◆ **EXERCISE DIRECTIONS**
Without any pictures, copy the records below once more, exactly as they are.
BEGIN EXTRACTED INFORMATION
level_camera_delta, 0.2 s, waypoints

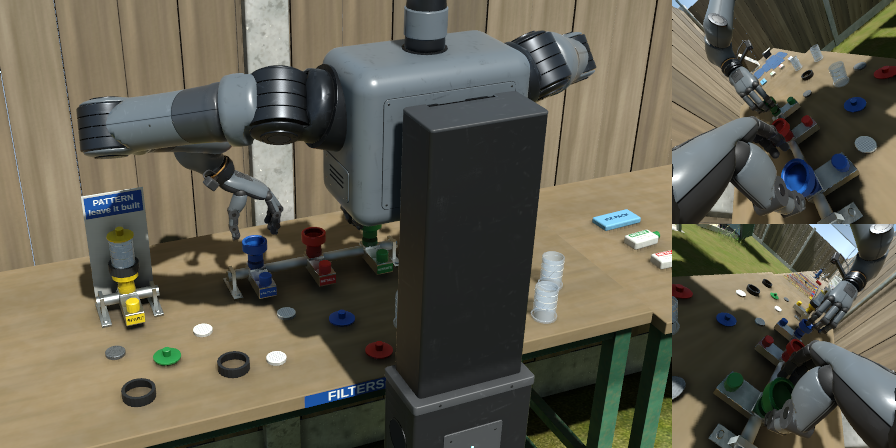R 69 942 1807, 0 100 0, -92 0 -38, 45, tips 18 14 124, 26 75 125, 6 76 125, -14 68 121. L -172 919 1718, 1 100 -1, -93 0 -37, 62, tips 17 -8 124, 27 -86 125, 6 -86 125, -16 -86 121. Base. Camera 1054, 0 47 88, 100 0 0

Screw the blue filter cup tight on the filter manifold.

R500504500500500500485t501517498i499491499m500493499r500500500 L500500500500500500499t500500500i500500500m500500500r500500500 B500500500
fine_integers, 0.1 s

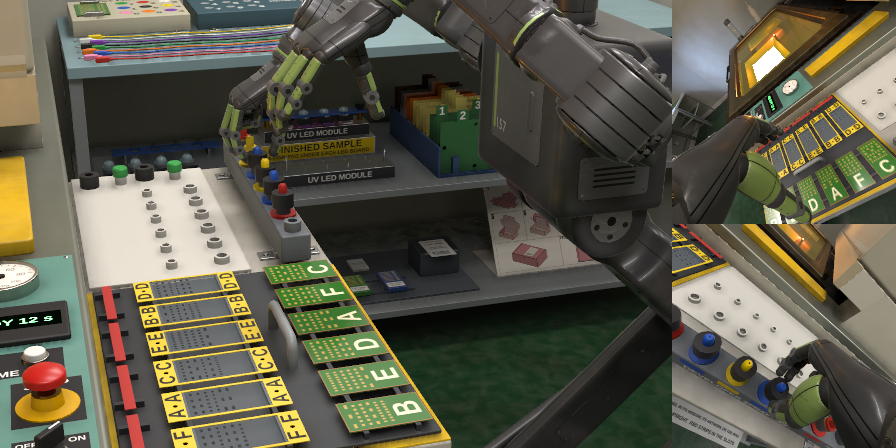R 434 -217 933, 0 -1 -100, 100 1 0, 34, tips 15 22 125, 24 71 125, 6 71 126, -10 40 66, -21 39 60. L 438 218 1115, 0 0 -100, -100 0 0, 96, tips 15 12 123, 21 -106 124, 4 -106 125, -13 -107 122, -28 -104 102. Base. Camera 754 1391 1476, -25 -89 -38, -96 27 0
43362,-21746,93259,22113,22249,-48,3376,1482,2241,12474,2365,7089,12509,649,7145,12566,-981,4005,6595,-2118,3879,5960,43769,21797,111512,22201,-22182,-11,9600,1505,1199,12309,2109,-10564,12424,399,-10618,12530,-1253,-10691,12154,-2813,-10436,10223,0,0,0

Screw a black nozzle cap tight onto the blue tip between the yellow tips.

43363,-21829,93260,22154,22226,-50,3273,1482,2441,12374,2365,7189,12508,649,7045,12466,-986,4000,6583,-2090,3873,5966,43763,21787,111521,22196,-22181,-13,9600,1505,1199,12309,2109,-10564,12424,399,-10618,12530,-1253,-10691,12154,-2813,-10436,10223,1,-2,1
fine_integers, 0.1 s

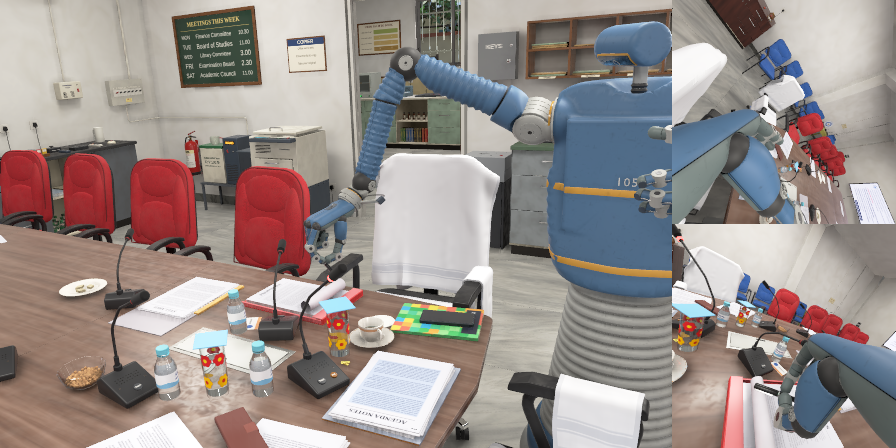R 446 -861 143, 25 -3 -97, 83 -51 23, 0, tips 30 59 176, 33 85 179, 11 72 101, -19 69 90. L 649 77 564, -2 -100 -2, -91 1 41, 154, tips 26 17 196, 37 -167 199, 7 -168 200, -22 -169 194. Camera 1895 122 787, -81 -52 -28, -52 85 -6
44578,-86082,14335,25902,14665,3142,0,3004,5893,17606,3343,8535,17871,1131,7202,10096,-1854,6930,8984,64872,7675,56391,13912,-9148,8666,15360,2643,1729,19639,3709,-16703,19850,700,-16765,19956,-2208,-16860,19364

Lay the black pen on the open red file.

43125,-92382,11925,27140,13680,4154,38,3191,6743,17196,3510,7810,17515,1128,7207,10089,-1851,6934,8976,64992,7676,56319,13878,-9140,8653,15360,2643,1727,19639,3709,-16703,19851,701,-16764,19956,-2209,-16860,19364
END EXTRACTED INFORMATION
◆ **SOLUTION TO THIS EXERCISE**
level_camera_delta, 0.2 s, waypoints

R 69 942 1807, 0 100 0, -92 0 -38, 45, tips 18 14 124, 26 75 125, 6 76 125, -14 68 121. L -172 919 1718, 1 100 -1, -93 0 -37, 62, tips 17 -8 124, 27 -86 125, 6 -86 125, -16 -86 121. Base. Camera 1054, 0 47 88, 100 0 0

Screw the blue filter cup tight on the filter manifold.

R500504500500500500485t501517498i499491499m500493499r500500500 L500500500500500500499t500500500i500500500m500500500r500500500 B500500500
fine_integers, 0.1 s

R 434 -217 933, 0 -1 -100, 100 1 0, 34, tips 15 22 125, 24 71 125, 6 71 126, -10 40 66, -21 39 60. L 438 218 1115, 0 0 -100, -100 0 0, 96, tips 15 12 123, 21 -106 124, 4 -106 125, -13 -107 122, -28 -104 102. Base. Camera 754 1391 1476, -25 -89 -38, -96 27 0
43362,-21746,93259,22113,22249,-48,3376,1482,2241,12474,2365,7089,12509,649,7145,12566,-981,4005,6595,-2118,3879,5960,43769,21797,111512,22201,-22182,-11,9600,1505,1199,12309,2109,-10564,12424,399,-10618,12530,-1253,-10691,12154,-2813,-10436,10223,0,0,0

Screw a black nozzle cap tight onto the blue tip between the yellow tips.

43363,-21829,93260,22154,22226,-50,3273,1482,2441,12374,2365,7189,12508,649,7045,12466,-986,4000,6583,-2090,3873,5966,43763,21787,111521,22196,-22181,-13,9600,1505,1199,12309,2109,-10564,12424,399,-10618,12530,-1253,-10691,12154,-2813,-10436,10223,1,-2,1
fine_integers, 0.1 s

R 446 -861 143, 25 -3 -97, 83 -51 23, 0, tips 30 59 176, 33 85 179, 11 72 101, -19 69 90. L 649 77 564, -2 -100 -2, -91 1 41, 154, tips 26 17 196, 37 -167 199, 7 -168 200, -22 -169 194. Camera 1895 122 787, -81 -52 -28, -52 85 -6
44578,-86082,14335,25902,14665,3142,0,3004,5893,17606,3343,8535,17871,1131,7202,10096,-1854,6930,8984,64872,7675,56391,13912,-9148,8666,15360,2643,1729,19639,3709,-16703,19850,700,-16765,19956,-2208,-16860,19364

Lay the black pen on the open red file.

43125,-92382,11925,27140,13680,4154,38,3191,6743,17196,3510,7810,17515,1128,7207,10089,-1851,6934,8976,64992,7676,56319,13878,-9140,8653,15360,2643,1727,19639,3709,-16703,19851,701,-16764,19956,-2209,-16860,19364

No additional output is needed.